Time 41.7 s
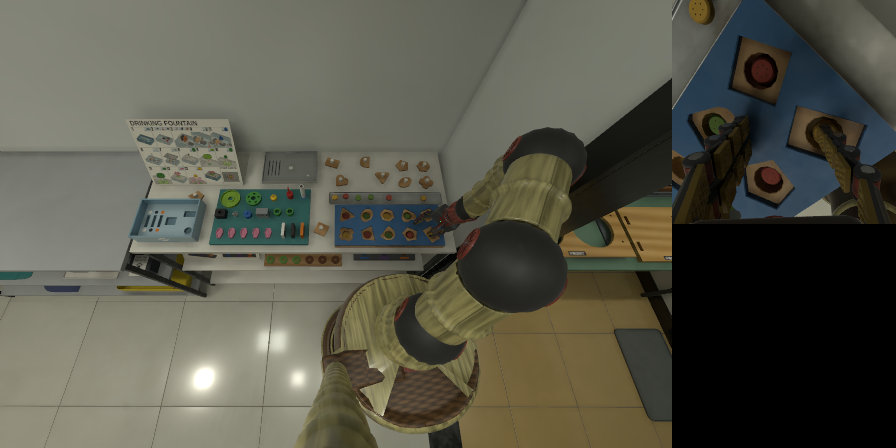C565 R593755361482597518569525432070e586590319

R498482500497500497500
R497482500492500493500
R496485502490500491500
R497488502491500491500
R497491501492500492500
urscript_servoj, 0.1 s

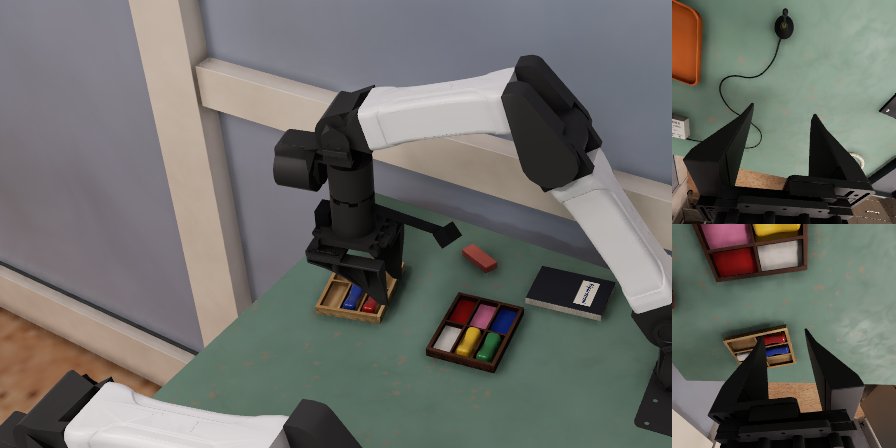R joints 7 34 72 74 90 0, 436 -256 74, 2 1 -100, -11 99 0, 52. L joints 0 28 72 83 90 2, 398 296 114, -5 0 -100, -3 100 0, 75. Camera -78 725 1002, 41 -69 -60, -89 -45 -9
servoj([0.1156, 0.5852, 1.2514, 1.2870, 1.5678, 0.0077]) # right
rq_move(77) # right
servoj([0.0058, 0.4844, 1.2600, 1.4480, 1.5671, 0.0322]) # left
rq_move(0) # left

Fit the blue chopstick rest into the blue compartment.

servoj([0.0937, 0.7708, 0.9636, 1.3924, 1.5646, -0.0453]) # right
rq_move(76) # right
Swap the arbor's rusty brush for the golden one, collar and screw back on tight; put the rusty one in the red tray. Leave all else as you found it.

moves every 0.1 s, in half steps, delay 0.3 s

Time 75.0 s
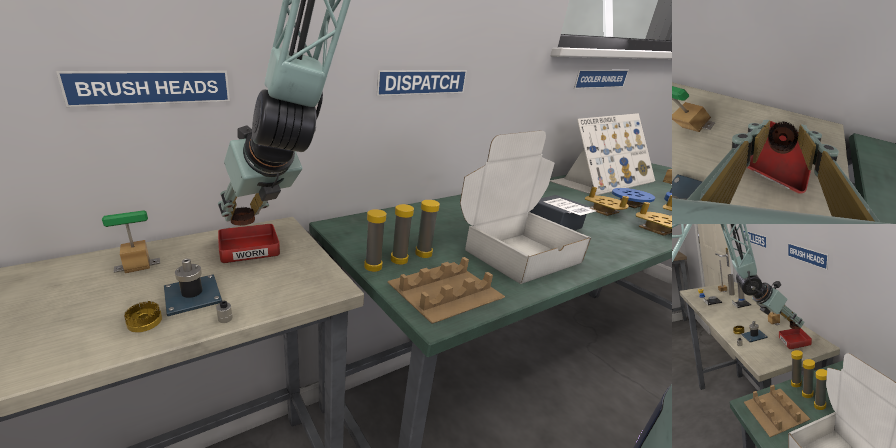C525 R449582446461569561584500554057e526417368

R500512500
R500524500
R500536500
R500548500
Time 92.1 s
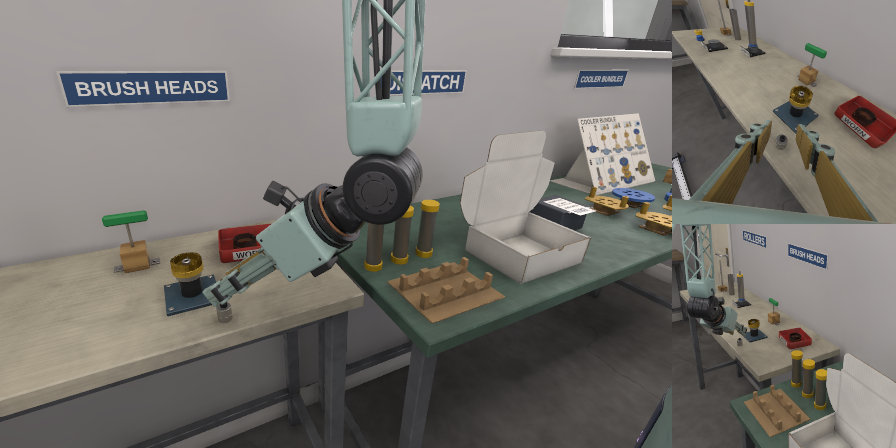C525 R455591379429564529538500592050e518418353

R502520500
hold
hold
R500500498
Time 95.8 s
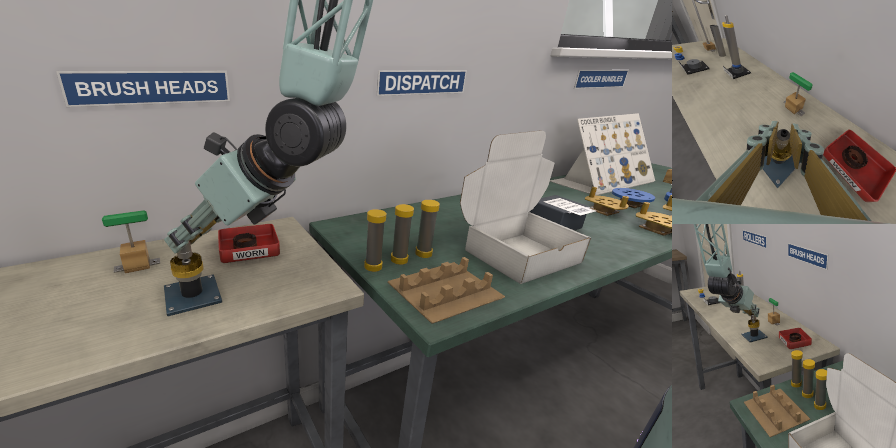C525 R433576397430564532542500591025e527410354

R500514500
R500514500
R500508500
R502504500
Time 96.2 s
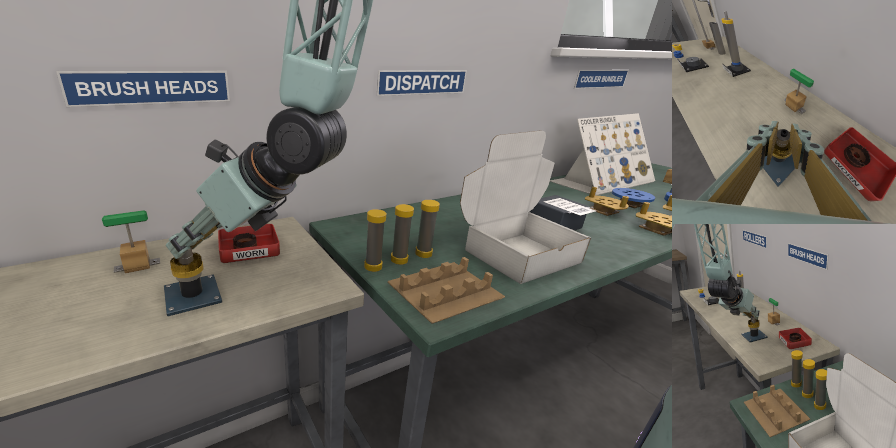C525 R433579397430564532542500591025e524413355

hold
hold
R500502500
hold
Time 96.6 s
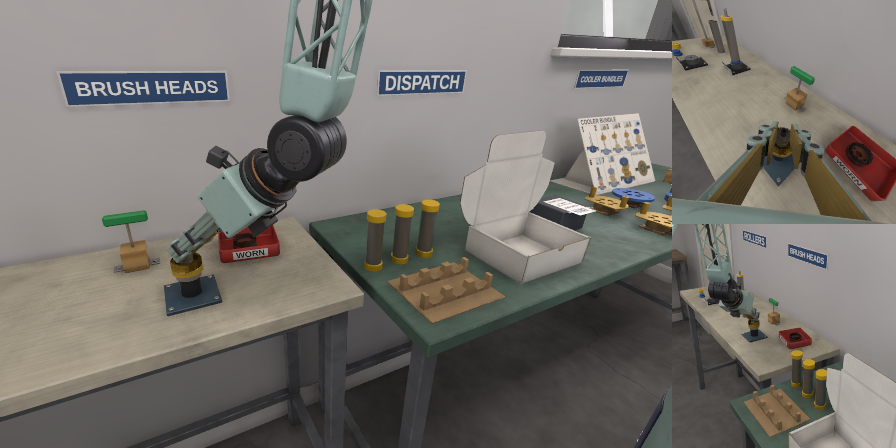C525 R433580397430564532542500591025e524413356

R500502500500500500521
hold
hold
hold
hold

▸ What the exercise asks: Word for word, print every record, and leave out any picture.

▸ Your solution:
Time 41.7 s
C565 R593755361482597518569525432070e586590319

R498482500497500497500
R497482500492500493500
R496485502490500491500
R497488502491500491500
R497491501492500492500
urscript_servoj, 0.1 s

R joints 7 34 72 74 90 0, 436 -256 74, 2 1 -100, -11 99 0, 52. L joints 0 28 72 83 90 2, 398 296 114, -5 0 -100, -3 100 0, 75. Camera -78 725 1002, 41 -69 -60, -89 -45 -9
servoj([0.1156, 0.5852, 1.2514, 1.2870, 1.5678, 0.0077]) # right
rq_move(77) # right
servoj([0.0058, 0.4844, 1.2600, 1.4480, 1.5671, 0.0322]) # left
rq_move(0) # left

Fit the blue chopstick rest into the blue compartment.

servoj([0.0937, 0.7708, 0.9636, 1.3924, 1.5646, -0.0453]) # right
rq_move(76) # right
Swap the arbor's rusty brush for the golden one, collar and screw back on tight; put the rusty one in the red tray. Leave all else as you found it.

moves every 0.1 s, in half steps, delay 0.3 s

Time 75.0 s
C525 R449582446461569561584500554057e526417368

R500512500
R500524500
R500536500
R500548500
Time 92.1 s
C525 R455591379429564529538500592050e518418353

R502520500
hold
hold
R500500498
Time 95.8 s
C525 R433576397430564532542500591025e527410354

R500514500
R500514500
R500508500
R502504500
Time 96.2 s
C525 R433579397430564532542500591025e524413355

hold
hold
R500502500
hold
Time 96.6 s
C525 R433580397430564532542500591025e524413356

R500502500500500500521
hold
hold
hold
hold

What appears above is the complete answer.